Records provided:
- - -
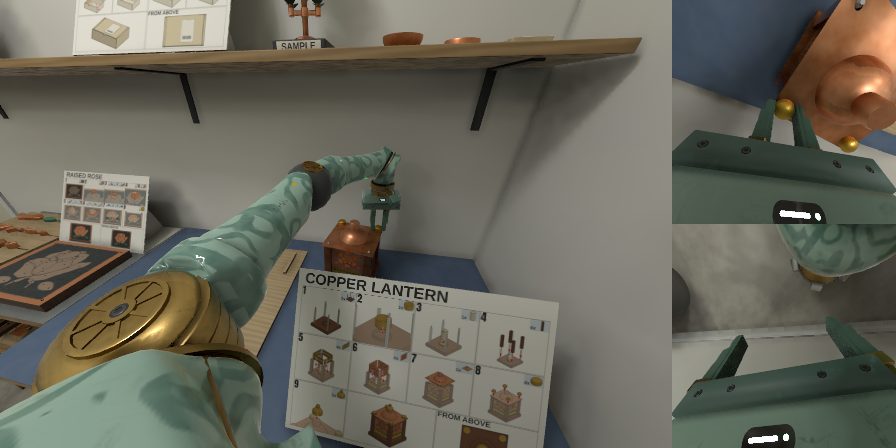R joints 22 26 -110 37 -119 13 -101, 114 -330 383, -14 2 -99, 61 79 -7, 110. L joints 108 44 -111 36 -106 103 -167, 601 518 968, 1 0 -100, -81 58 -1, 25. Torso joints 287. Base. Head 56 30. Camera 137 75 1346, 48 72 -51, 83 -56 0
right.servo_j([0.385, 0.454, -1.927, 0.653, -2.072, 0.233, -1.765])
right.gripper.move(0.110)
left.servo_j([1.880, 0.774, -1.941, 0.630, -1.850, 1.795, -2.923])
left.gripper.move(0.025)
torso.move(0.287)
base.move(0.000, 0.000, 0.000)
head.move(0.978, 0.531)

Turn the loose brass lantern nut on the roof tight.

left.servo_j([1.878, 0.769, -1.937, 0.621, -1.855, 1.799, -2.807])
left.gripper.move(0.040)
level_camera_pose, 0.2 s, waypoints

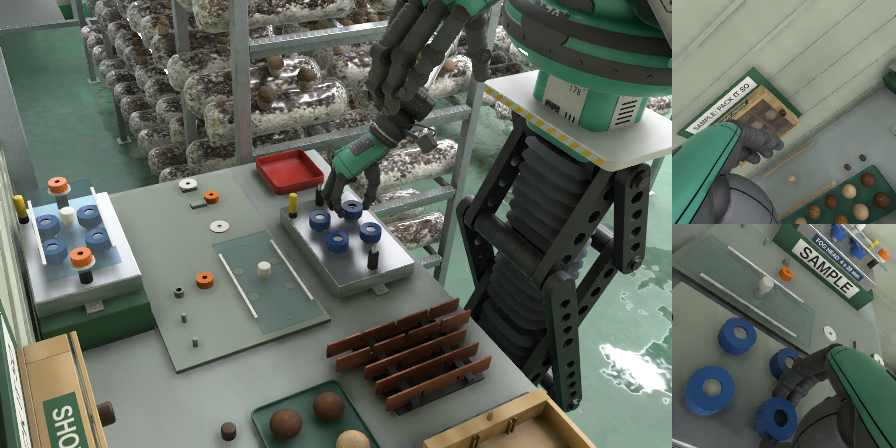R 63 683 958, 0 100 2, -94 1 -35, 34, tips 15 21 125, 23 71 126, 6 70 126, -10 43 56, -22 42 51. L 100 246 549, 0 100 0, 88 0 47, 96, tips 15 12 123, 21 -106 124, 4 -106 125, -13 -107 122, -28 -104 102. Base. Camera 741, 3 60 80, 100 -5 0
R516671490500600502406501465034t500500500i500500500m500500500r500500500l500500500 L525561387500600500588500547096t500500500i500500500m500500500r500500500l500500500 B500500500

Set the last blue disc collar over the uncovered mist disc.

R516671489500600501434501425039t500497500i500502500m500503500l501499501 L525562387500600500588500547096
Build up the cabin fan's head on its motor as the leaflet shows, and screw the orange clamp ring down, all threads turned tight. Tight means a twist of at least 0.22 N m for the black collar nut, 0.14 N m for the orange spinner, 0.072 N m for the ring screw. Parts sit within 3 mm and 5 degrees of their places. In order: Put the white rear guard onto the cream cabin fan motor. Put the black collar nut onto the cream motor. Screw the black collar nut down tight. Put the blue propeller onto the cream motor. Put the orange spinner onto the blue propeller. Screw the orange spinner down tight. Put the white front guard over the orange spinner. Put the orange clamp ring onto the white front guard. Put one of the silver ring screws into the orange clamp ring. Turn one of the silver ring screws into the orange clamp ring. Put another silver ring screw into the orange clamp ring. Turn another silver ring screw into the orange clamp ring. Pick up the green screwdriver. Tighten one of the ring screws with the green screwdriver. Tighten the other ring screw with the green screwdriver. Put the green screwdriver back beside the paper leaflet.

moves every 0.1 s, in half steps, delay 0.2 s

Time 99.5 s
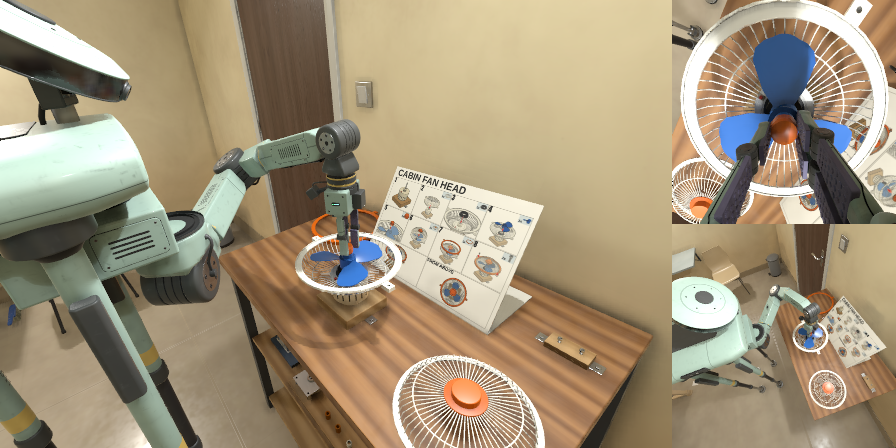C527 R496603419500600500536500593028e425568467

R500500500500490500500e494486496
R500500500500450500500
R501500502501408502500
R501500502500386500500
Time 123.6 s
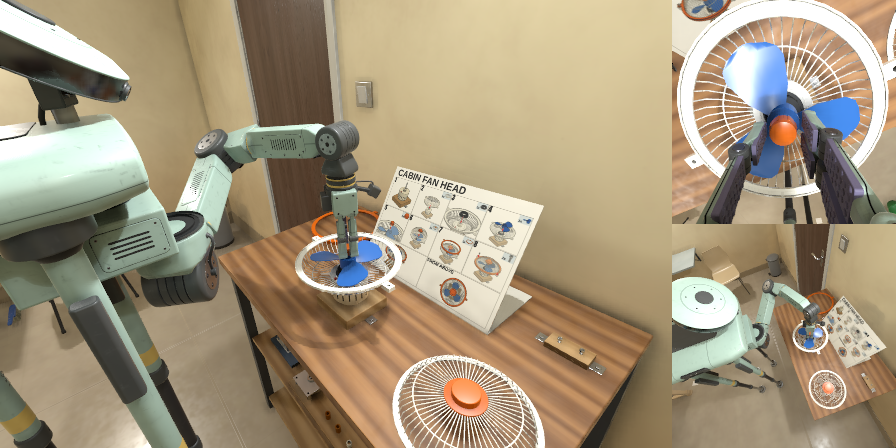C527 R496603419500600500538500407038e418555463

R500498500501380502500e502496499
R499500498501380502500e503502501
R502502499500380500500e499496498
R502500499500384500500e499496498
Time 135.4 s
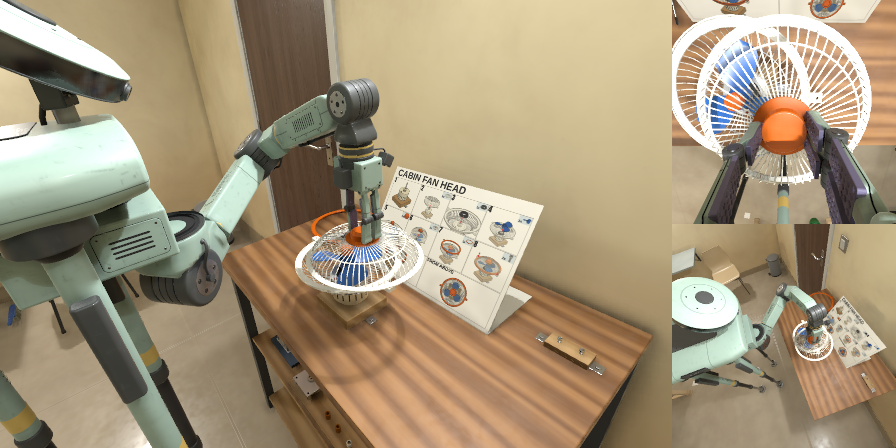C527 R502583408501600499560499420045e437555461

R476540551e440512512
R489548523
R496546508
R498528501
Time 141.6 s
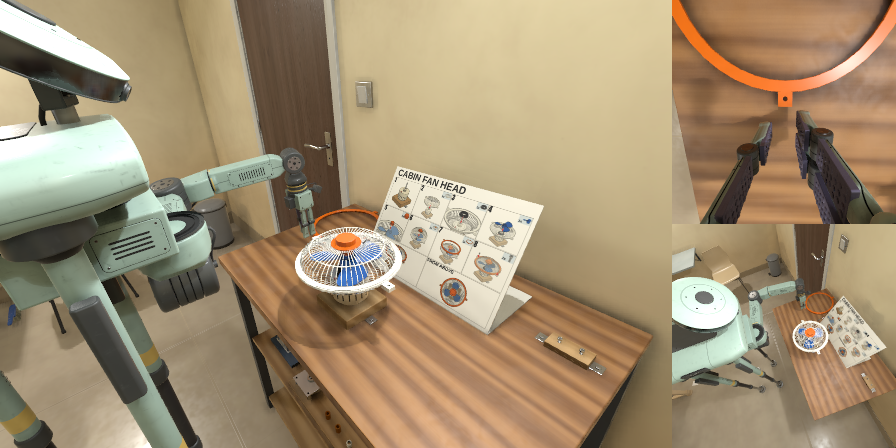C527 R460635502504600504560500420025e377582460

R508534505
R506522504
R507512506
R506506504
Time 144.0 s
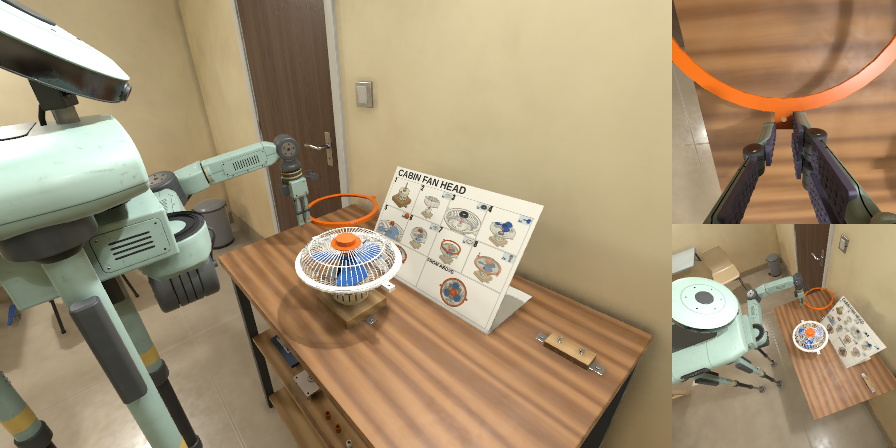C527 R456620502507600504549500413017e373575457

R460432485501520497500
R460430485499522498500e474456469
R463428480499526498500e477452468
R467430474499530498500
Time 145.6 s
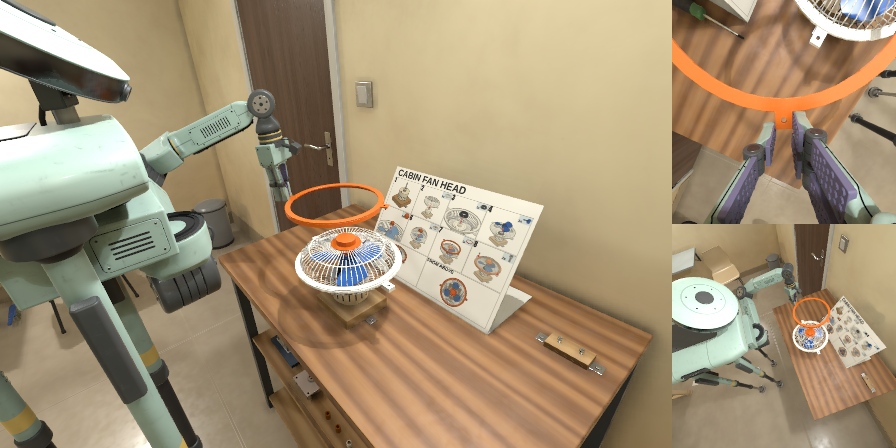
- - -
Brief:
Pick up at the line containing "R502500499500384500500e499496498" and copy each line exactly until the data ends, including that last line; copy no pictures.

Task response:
R502500499500384500500e499496498
Time 135.4 s
C527 R502583408501600499560499420045e437555461

R476540551e440512512
R489548523
R496546508
R498528501
Time 141.6 s
C527 R460635502504600504560500420025e377582460

R508534505
R506522504
R507512506
R506506504
Time 144.0 s
C527 R456620502507600504549500413017e373575457

R460432485501520497500
R460430485499522498500e474456469
R463428480499526498500e477452468
R467430474499530498500
Time 145.6 s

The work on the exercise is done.